FRAGMENTOS LITERARIOS

"NOCHE DE VELA"

     El cuarto estaba tapizado de papel amarillo con flores verdes, roto en muchas partes y oculto en algunos sitios por cromos sin marco, que formaban medallones. En uno de los testeros se veía una chimenea embutida en la pared, de cuyo hogar, repleto de maderas, de cajones y de palos de sillas, se escapaban llamas que esclarecían con alternativas la estancia. En medio del otro, un mantón colgado a guisa de cortina ocultaba el hueco de una ventana y enfrente de ésta se hallaba la alcoba, angosta y de poco fondo y que apenas era suficiente para albergar el mal catre que contenía.

     Lastimeros quejidos salían de la alcoba, gritos delirantes.... y en ausencia de éstos un ruido extraño, indefinible, que a las claras indicaba su procedencia humana e interrumpiéndolo, el sonido de un paso regular, rítmico, el de un hombre con la faz descompuesta por el dolor, que se paseaba automáticamente, con ese automatismo que el cuerpo humano toma cuando experimenta el espíritu grandes impresiones.

     "Oh ! Oh !" decía aquel hombre con la voz metálica que sale de la garganta oprimida por el sufrimiento. "Que no se muera, que no se muera mi hija, mi pobre hija !" Y parecía dirigirse a alguien. Pero a quién? Estaba solo. Él era ateo, no podía creer en Dios.

     Y el gorgoteo siniestro, semejante al que produce el agua al salir de una botella, aumentaba. Aumentaba y parecía llenar con su ruido fatídico la alcoba. Las campanadas de los relojes de la vecindad se sucedían, vibraban por largo tiempo como mostrando su indiferencia suprema por aquellos dolores.

     "No, no ! es demasiada crueldad", murmuraba él. Delira. Me habla a mí en su delirio. Dice lo triste que sería nuestra separación. "Oh ! sí, triste, muy triste...."

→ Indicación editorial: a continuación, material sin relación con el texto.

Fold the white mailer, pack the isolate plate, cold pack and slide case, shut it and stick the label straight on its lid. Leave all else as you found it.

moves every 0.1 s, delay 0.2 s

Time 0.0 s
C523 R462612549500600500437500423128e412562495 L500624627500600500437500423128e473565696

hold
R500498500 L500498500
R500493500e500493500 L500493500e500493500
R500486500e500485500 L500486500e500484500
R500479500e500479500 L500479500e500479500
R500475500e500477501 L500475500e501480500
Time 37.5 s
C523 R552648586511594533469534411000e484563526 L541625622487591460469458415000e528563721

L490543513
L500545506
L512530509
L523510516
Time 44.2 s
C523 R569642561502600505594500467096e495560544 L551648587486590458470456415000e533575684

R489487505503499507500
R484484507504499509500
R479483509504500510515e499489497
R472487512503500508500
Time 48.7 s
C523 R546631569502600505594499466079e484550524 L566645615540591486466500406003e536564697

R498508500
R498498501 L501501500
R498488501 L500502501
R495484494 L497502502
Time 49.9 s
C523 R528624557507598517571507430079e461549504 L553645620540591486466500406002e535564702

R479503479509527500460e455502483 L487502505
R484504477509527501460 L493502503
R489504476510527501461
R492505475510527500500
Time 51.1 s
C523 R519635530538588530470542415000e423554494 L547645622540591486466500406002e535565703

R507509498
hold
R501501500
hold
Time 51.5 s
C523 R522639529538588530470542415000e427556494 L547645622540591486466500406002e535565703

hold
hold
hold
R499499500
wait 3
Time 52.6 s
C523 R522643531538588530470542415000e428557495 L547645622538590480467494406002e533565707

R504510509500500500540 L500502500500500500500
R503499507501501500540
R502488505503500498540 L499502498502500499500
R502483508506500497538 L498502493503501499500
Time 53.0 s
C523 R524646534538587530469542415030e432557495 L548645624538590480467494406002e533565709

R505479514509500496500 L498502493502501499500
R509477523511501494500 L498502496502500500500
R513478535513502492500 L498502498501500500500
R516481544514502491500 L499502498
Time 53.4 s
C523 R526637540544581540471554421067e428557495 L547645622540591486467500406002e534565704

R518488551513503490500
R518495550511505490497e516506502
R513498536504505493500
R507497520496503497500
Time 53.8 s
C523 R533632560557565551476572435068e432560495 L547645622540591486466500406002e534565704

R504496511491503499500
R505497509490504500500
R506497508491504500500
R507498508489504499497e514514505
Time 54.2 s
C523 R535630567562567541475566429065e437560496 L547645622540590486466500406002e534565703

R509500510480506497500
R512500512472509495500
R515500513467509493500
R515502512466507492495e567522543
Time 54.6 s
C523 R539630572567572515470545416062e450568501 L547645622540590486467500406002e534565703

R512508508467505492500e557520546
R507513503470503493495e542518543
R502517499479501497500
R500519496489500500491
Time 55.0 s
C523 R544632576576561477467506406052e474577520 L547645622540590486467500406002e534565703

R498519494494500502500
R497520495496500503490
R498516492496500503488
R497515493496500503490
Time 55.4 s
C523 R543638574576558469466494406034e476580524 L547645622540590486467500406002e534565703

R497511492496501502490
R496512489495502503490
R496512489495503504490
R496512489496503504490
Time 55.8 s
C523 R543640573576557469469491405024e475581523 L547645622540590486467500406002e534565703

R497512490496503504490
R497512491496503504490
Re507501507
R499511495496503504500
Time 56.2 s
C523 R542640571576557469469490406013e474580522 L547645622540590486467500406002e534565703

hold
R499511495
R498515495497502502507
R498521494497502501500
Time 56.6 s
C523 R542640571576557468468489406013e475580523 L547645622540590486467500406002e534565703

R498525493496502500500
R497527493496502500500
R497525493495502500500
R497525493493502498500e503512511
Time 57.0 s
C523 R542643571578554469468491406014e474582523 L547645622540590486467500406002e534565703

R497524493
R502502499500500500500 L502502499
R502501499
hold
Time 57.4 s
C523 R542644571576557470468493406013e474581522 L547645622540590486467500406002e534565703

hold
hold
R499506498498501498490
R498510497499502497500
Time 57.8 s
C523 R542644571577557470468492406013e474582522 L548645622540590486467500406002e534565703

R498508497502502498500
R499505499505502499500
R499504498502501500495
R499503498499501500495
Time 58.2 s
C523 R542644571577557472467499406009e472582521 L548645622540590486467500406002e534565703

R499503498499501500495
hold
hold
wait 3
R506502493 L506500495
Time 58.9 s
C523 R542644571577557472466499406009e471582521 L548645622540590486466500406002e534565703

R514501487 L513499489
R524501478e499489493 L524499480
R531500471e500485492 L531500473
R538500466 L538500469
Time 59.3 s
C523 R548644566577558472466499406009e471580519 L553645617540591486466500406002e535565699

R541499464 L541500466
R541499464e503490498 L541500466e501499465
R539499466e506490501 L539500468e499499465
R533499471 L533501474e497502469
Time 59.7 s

     Su cara expresaba un dolor profundo a veces, otras uno rabioso y era que en su cerebro germinaba junto al dolor un odio, odio intenso a la sociedad que le abandonaba sin darle medios para socorrer a su hija y para aquél a quien negaba cuando tranquilo escribía junto a su mesa y en quien creía en los trances apurados de su existencia. En algunos momentos el exceso de dolor parecía llevarle a la insensibilidad....

     Hubo un momento en que creyó que su hija se moría. Ésta se agitó en su lecho, se incorporó con fuerza, agarrando las sábanas; después balanceó la cabeza, los músculos que mantenían sus manos crispadas se aflojaron y el cuerpo cayó para atrás y quedó inmóvil con los ojos abiertos. Mas luego la respiración se normalizó, cesó el delirio, la hija abrió los ojos y reconoció a su padre. Este quedó aturdido de tanta felicidad.

     La luz que se filtraba por entre el raído mantón que servía de cortina daba una ligera claridad al cuarto y parecía ir palpando delicadamente los objetos; un rayo de sol hería el cristal de la ventana y mil ruidos extraños, reveladores de vida, subían de la calle...

     El ateo entonces no analizó ideas, no pudo, ocultó la cara entre sus manos y murmuró bajo, muy bajo, como avergonzado de sus palabras: "Gracias, Dios mío! Gracias!" Y las lágrimas corrieron por entre los dedos.